If you know about all these breaches in the past and you make your risk assessment regarding Authy, then fine by me. I just don't like seeing users that do not have a full picture of the product that they are currently using.

Of course, this adds to my insights. No matter how strong the security is, there are always gaps that can be exploited by bad people. Not only Authy. I think all GAs, Aegis have weaknesses. So not only from the application and developers but from the user users. But from this condition, isn't Authy likely to develop to fix the vulnerability gap. Actually it is quite strange if there is no problem, or maybe no media wrote it? The media can always make writing and business competition.

[RickDeckard]

Of course, this adds to my insights. No matter how strong the security is, there are always gaps that can be exploited by bad people. Not only Authy. I think all GAs, Aegis have weaknesses. So not only from the application and developers but from the user users. But from this condition, isn't Authy likely to develop to fix the vulnerability gap. Actually it is quite strange if there is no problem, or maybe no media wrote it? The media can always make writing and business competition.

I'm not sure that I understood your intervention. Sure that each TOTP/2FA program has positives/negatives aspects of it, but considering that Authy is both closed source, doesn't allow users to export their TOTP's and has been breached multiple times, those factors have to account for something no? I'm not saying that Aegis won't ever suffer such breach, but being open source and developed by the community surely helps in transparency, far more than Authy does.

[Chikito]

So far I have never problem using Authy, so when I compared it with Google, Using Authy is simpler when we change cellphones, we can log in again using the same cellphone number and receive a code via SMS. I have experience lost the google 2fa code and can't login on 2fa. because of that, I prefer using authy for beginners who have weaknesses in storing data or code on paper.

From the very beginning I traded using Authy security. I think it's still safe and I feel comfortable with the automatic recovery feature and it can be used on multiple devices. I hope there are no other losses for me and other users later.

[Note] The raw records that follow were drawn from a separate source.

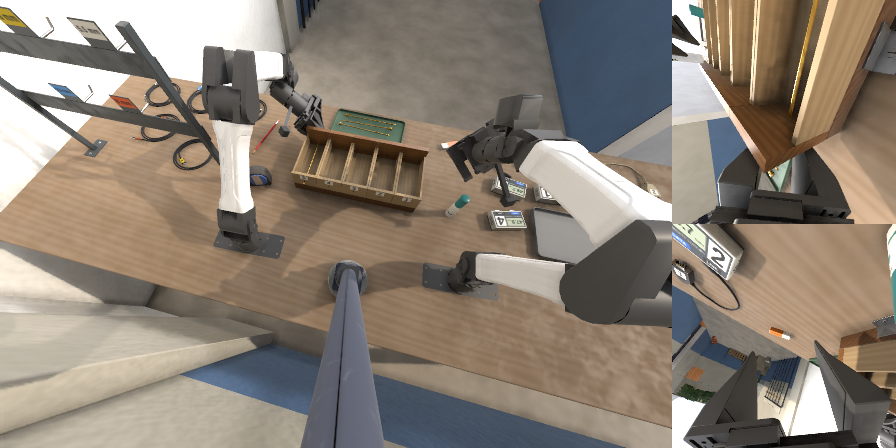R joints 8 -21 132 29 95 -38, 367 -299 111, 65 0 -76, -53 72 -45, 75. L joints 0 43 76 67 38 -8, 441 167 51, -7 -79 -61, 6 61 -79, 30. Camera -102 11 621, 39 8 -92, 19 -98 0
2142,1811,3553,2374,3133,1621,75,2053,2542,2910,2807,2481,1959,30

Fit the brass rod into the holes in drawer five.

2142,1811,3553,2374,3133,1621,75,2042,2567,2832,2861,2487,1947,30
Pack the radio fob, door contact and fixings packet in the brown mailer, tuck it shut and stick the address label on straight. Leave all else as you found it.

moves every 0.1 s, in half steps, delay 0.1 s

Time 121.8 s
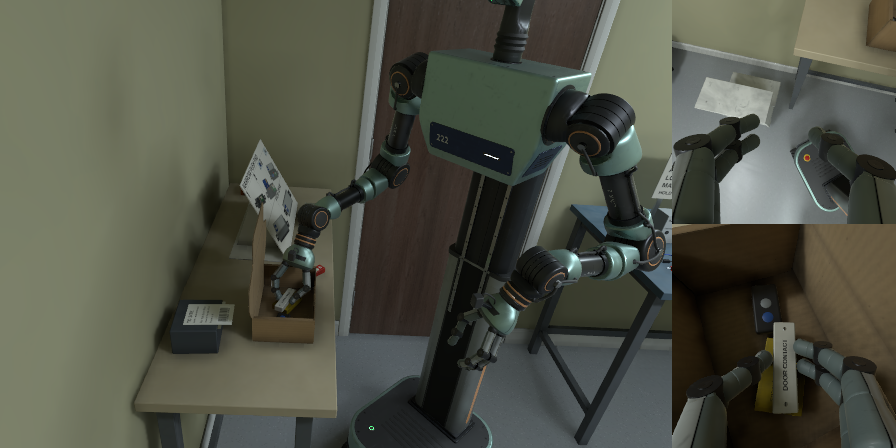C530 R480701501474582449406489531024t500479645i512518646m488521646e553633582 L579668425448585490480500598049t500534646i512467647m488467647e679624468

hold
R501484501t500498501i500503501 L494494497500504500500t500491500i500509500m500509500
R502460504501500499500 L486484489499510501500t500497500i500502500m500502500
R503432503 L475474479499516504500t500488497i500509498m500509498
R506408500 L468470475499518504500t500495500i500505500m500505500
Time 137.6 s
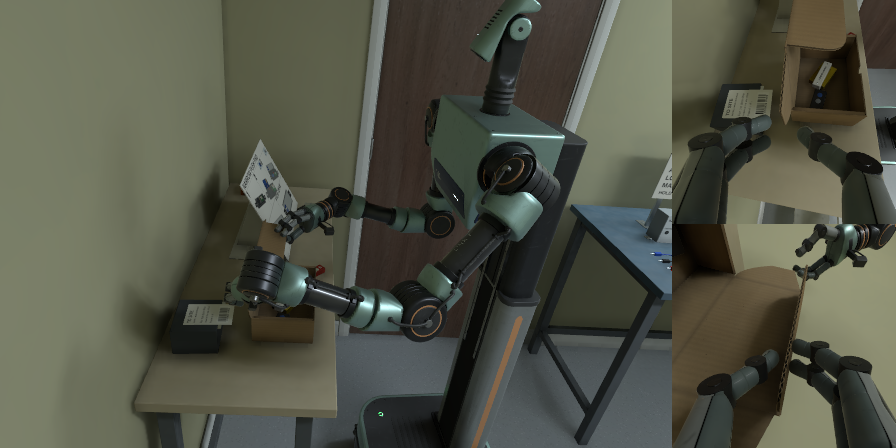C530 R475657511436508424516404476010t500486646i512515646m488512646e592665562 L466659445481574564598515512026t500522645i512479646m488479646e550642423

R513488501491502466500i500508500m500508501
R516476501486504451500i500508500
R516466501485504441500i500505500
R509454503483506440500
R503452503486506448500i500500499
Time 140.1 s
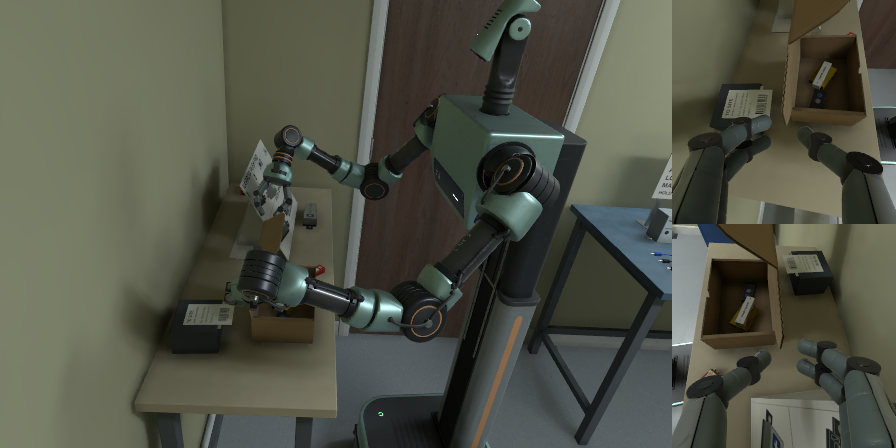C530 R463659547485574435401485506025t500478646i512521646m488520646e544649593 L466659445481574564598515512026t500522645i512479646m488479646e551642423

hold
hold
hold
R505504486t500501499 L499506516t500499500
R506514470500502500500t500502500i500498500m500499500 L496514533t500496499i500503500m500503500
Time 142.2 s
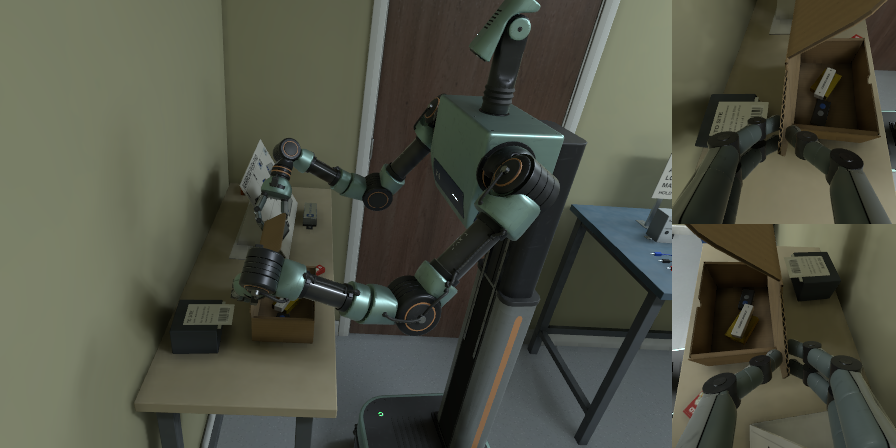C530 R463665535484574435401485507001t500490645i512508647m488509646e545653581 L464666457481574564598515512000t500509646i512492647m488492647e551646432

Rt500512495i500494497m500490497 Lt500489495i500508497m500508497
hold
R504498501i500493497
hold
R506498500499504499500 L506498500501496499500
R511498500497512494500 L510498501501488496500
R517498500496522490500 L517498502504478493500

Then regarding the update problem, I checked in my application Authy that I have the latest version. I checked from the Play Store. Is this a little different from the one on the play store? Hopefully not. I see the details My update version is already in 25.11.

I never checked my application is updated or not, because I setting up it automatic update on my phone. Just set it on your play store, then all applications installed will automatic update when that aplication ask for it. but if you're not sure, you can check it manually on their site.